Trudy scrollò le spalle. “Ascoltiamo le sue conversazioni telefoniche.”
Luke annuì. “Ok.”
“Boudiaf pare essere un finanziatore dei movimenti islamici estremisti del Nordafrica. Swann ha tracciato il movimento di grosse somme di criptovalute nel dark web, e con minore estensione per popolari piattaforme di commercio di valute digitali come Coinbase. Sono piattaforme prive di regolamentazione, ma abbastanza facili da tenere sotto controllo.”
“Qual è la sua copertura?”
“Fa l’autista Uber, lavora soprattutto di notte, spesso tardi. Crediamo che incontri donatori e altra gente della sua rete fingendo di far salire passeggeri. Una volta in auto, sono liberi di parlare per tutta la durata del viaggio. Swann lo ha tracciato e l’ha visto raccogliere passeggeri fino a Philadelphia, nel New Jersey settentrionale e New York. Arriva regolarmente a Washington DC così come a Norfolk.”
“Ottimo,” disse Luke. “Abbocco. Perché oggi ce l’abbiamo sul radar?”
Trudy sollevò un indice.
“Stamattina, alle quattro e dodici, pochi minuti dopo lo schianto dell’aereo nel Sinai, Boudiaf ha risposto a una telefonata. Swann ha detto di non essere stato in grado di tracciarla, ma veniva da fuori degli Stati Uniti. L’uomo che ha chiamato ha parlato in arabo. È stato breve. Ha detto una frase che tradotta significa Fatto. Poi ha riappeso.”
“Interessante,” disse Luke. “Ma probabilmente da solo non basta.”
“Questa è una cosa,” disse Trudy. “La seconda è che Mustafa Boudiaf si sta preparando a lasciare il paese.

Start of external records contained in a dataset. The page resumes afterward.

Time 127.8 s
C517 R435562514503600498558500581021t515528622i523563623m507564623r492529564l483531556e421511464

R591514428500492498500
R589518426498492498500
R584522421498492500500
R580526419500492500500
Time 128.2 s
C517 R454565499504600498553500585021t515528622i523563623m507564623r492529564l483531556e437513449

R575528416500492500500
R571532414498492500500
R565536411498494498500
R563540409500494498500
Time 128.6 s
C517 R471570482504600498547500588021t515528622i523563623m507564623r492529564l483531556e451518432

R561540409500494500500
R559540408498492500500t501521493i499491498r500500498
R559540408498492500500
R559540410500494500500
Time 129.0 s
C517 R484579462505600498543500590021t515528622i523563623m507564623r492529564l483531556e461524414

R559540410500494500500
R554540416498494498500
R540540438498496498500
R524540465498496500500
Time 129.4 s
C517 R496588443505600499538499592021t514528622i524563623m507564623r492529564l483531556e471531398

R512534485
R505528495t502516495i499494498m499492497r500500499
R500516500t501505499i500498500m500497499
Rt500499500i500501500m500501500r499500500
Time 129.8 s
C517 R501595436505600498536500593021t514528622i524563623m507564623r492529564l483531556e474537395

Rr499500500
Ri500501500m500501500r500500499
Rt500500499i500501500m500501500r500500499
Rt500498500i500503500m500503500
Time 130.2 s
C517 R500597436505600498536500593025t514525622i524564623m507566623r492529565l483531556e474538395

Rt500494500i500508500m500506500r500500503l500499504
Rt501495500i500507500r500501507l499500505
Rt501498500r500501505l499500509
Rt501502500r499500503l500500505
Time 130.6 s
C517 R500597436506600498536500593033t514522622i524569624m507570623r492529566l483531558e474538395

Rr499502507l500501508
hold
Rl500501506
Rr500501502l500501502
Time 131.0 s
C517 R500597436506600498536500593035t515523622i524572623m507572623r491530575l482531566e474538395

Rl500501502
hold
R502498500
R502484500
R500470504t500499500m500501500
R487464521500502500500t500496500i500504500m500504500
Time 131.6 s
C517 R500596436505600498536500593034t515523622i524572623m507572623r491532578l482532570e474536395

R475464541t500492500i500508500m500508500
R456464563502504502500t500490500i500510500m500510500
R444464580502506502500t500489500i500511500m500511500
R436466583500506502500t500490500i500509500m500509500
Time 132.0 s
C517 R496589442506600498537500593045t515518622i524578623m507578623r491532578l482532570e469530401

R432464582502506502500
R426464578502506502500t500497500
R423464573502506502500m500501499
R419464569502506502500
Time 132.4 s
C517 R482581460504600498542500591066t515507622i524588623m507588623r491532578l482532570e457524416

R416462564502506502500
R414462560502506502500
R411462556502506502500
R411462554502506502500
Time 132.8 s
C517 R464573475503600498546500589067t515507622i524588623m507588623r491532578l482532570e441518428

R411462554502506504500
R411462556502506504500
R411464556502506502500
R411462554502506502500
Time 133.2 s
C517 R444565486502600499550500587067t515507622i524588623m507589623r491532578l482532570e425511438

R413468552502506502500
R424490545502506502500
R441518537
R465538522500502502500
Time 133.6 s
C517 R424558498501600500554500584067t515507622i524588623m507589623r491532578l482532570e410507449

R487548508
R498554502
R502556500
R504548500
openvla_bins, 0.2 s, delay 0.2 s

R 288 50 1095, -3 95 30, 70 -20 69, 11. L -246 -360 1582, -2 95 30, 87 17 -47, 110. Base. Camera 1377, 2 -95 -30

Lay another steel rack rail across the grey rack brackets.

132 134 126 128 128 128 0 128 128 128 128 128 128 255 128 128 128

Tre giorni fa un furgone dei traslochi ha accostato a casa sua, a Baltimora. Gli operai hanno portato fuori di casa un sacco di mobili, scatoloni e attrezzature elettroniche e sono partiti con la roba. Invece di portarla in un’altra casa, l’hanno portata in un magazzino – un magazzino fuori Harrisburg, Pennsylvania.”
“Curioso,” disse Luke.
“Swann dice che due sere fa Boudiaf ha acquistato biglietti d’aereo di sola andata per sé e la sua famiglia per Algeri. Il volo parte domani sera dal JFK, presumendo che la tempesta di neve si attenui. La casa in cui vive è in affitto. Tra pochissimo Mustafa Boudiaf sarà scomparso, e sarà come se non fosse mai stato qui.”
“Che ti dice la pancia?”
Trudy annuì. “È coinvolto nell’abbattimento dell’aereo. Forse di pochissimo, forse di molto. Come minimo sapeva in anticipo dell’attentato. E ora sta per partire.”